Thursday, February 11, 2010

Noah's Compass, by Anne Tyler (2009)


Are we who we are because we can remember our past, or are we who we are despite our recollections? Liam Pennywell, 61, and facing retirement from his school teacher career, is about to deal with the question.

When Liam loses memory of moving into his new apartment, his life is thrown for a turn. In trying to recover his memories, he finds his life, which has been quite solitary from estranged children and wives, is now filling up again as his family reaches out to him. When he meets a professional memory collector, Liam believes he's found a simple way to regain his past. Instead, his life is about to get very complicated!

Very well-written, this slice-of-life story of the singular Liam Pennywell is an easy read with some interesting themes and surprises.

Mr Wroe's Virgins, by Jane Rogers [1991]

Sometimes the plot of a story is enough to carry a reader along, and sometimes the excellence of the writing style is the strong point in a novel. In Jane Roger's book, we are graced with both attributes.
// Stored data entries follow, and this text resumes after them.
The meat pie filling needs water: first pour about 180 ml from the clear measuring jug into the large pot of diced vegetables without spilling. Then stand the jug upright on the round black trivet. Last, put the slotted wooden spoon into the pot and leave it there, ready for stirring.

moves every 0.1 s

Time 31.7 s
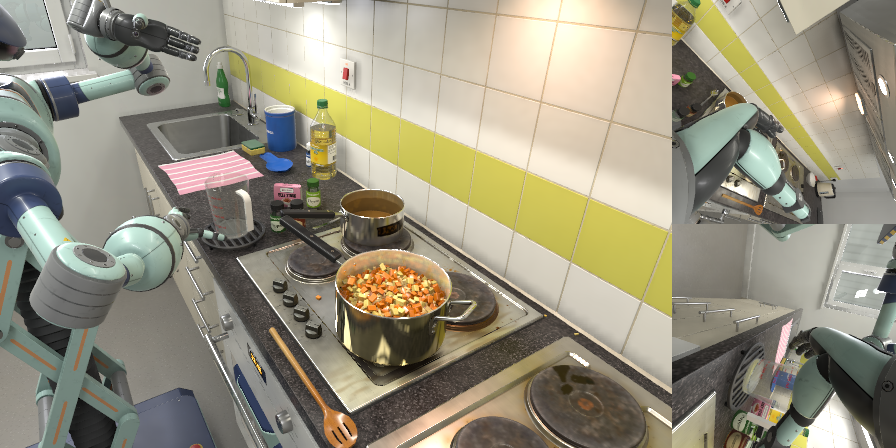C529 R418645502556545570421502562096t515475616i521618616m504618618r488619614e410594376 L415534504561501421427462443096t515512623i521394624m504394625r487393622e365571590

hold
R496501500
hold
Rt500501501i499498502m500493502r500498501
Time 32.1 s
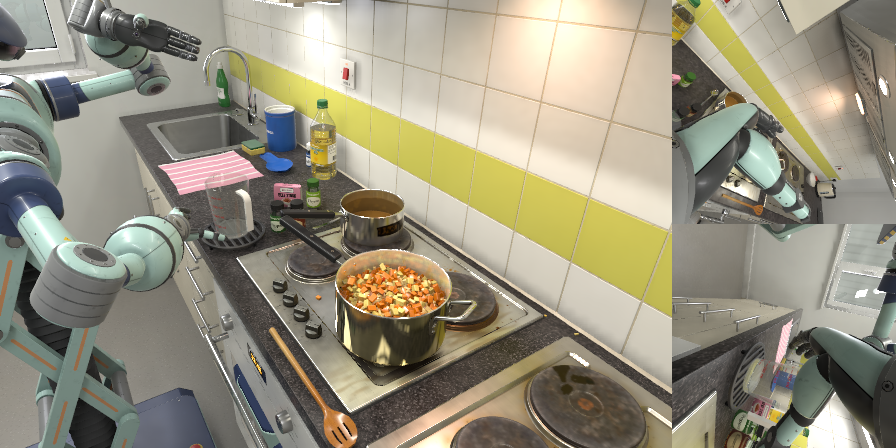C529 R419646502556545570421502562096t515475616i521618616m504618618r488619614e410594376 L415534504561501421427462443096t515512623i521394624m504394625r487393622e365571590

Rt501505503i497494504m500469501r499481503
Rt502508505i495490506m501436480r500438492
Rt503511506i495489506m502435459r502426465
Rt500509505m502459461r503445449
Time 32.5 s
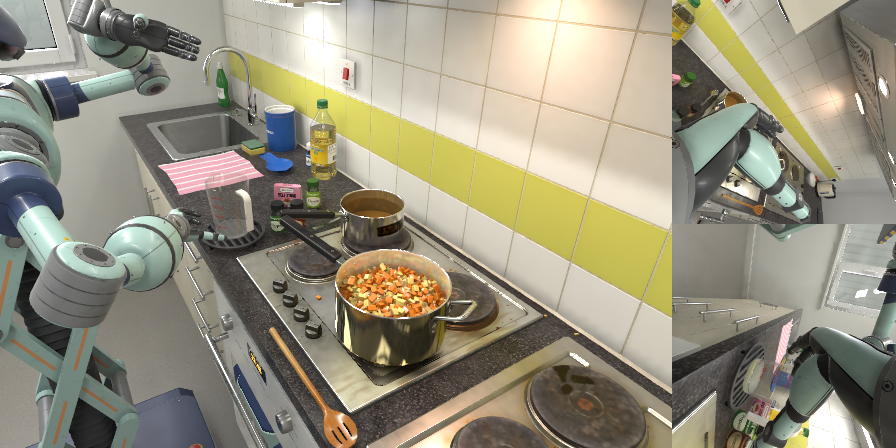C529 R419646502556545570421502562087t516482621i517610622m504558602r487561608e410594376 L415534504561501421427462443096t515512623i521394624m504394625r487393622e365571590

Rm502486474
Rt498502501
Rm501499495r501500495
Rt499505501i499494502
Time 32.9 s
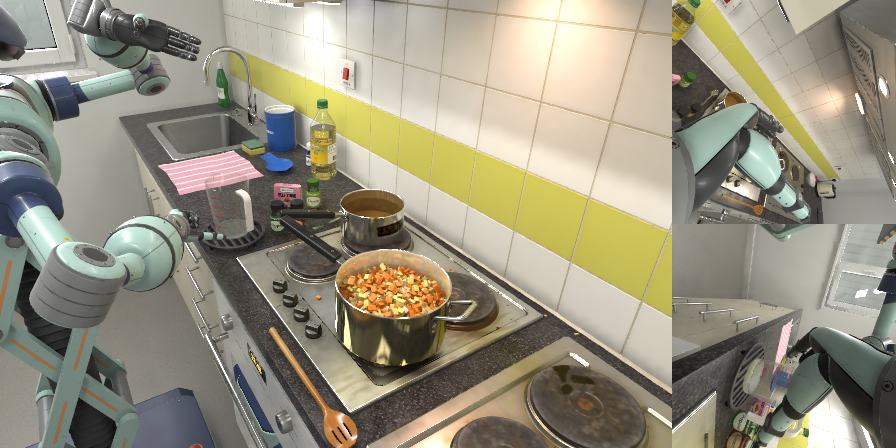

This is one of the most unique and well-written novels I have read in a while. Set in Great Britain in the 1830s, and based in part of the true life of the religious leader, Prophet Wroe, Roger's book begins with Mr Wroe's latest dream prophecy. Mr Wroe, a Christian Israelite, dreams that God has directed him to choose seven virgins from his flock who will come and live with him.
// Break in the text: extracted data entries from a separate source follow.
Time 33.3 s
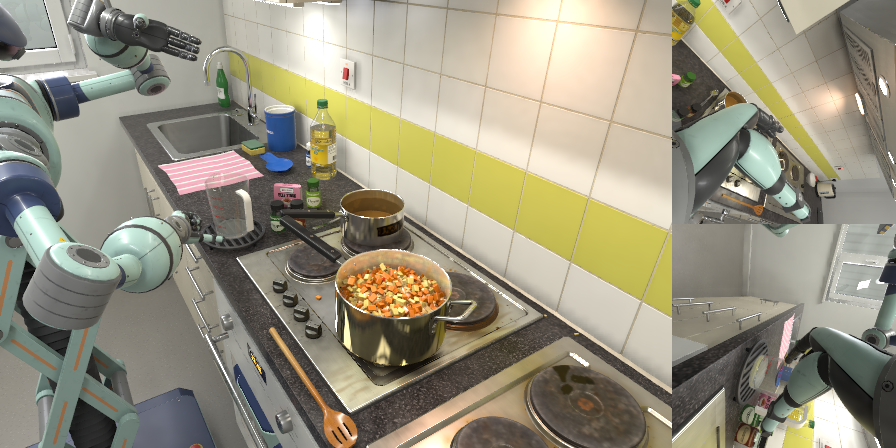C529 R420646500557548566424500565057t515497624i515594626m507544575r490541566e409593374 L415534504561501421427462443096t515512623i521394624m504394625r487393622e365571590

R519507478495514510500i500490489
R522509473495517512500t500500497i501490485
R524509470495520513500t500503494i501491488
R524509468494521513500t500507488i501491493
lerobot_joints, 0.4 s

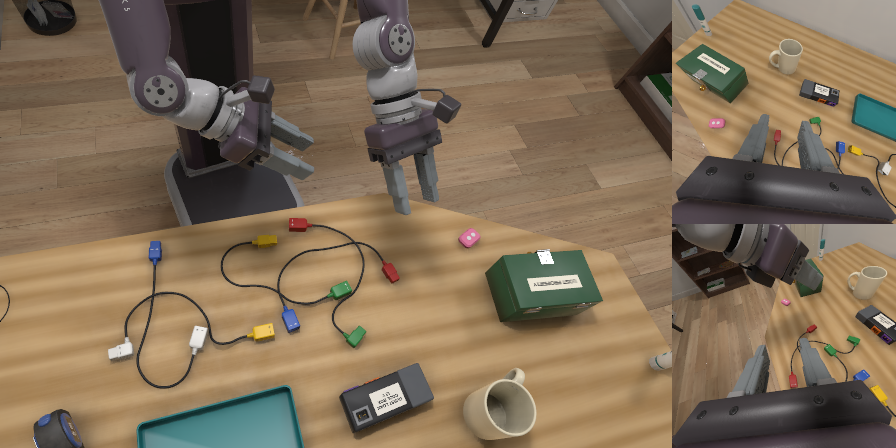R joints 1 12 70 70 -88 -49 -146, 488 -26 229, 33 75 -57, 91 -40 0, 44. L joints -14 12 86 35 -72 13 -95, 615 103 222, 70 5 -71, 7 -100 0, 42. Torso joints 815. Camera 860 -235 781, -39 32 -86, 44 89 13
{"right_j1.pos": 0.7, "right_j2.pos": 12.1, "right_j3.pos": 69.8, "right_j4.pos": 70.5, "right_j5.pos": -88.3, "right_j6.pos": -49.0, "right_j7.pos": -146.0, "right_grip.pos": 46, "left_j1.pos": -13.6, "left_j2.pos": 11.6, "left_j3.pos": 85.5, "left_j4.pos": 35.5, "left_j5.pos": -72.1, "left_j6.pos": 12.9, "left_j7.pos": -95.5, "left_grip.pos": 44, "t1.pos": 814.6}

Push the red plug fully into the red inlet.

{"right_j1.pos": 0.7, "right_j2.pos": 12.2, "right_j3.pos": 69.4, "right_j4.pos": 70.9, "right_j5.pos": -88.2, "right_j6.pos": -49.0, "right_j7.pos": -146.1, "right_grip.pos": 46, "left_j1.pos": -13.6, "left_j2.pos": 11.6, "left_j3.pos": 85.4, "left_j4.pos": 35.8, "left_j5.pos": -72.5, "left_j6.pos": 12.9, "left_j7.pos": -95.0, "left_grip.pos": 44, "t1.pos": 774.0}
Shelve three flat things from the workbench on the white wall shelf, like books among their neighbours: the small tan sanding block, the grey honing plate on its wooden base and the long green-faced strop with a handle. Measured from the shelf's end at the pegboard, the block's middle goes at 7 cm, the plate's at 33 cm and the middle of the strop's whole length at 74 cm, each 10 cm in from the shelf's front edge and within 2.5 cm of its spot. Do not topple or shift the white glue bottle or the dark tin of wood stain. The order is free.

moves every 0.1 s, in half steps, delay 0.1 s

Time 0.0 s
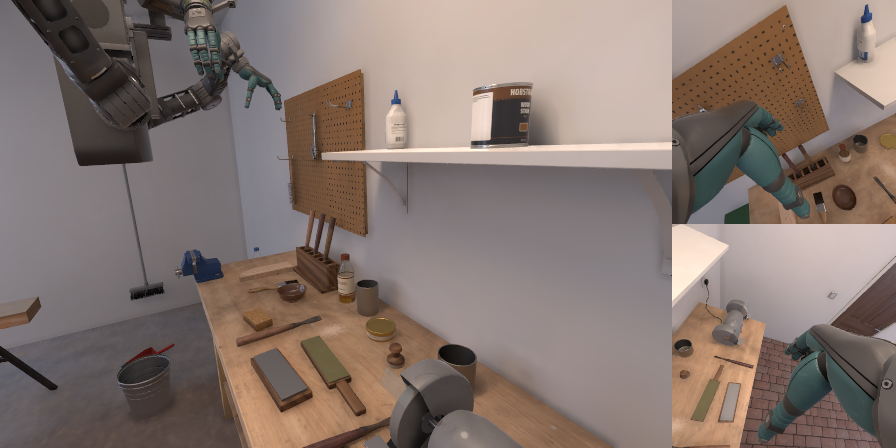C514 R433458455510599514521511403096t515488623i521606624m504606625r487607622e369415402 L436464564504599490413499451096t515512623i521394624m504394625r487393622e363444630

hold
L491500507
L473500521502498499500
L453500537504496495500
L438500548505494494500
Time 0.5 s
The seven women come from very different backgrounds and circumstances. Each chapter gives us more insight into the wives' earlier lives, their current circumstances and their hopes, if any, for the future. As the inner motivations of religion, sex, and power direct the outward lives of the women, each tries to find some meaning for their new role as one of the great prophet's wives.

Jane Rogers provides a wonderful peak at a time when the communal dreams of the Owen movement were on the rise, the labour movement was starting to organize weavers and spinners, and the world seemed poised on the brink of a new era, or as Prophet Wroe was claiming, the end of the World!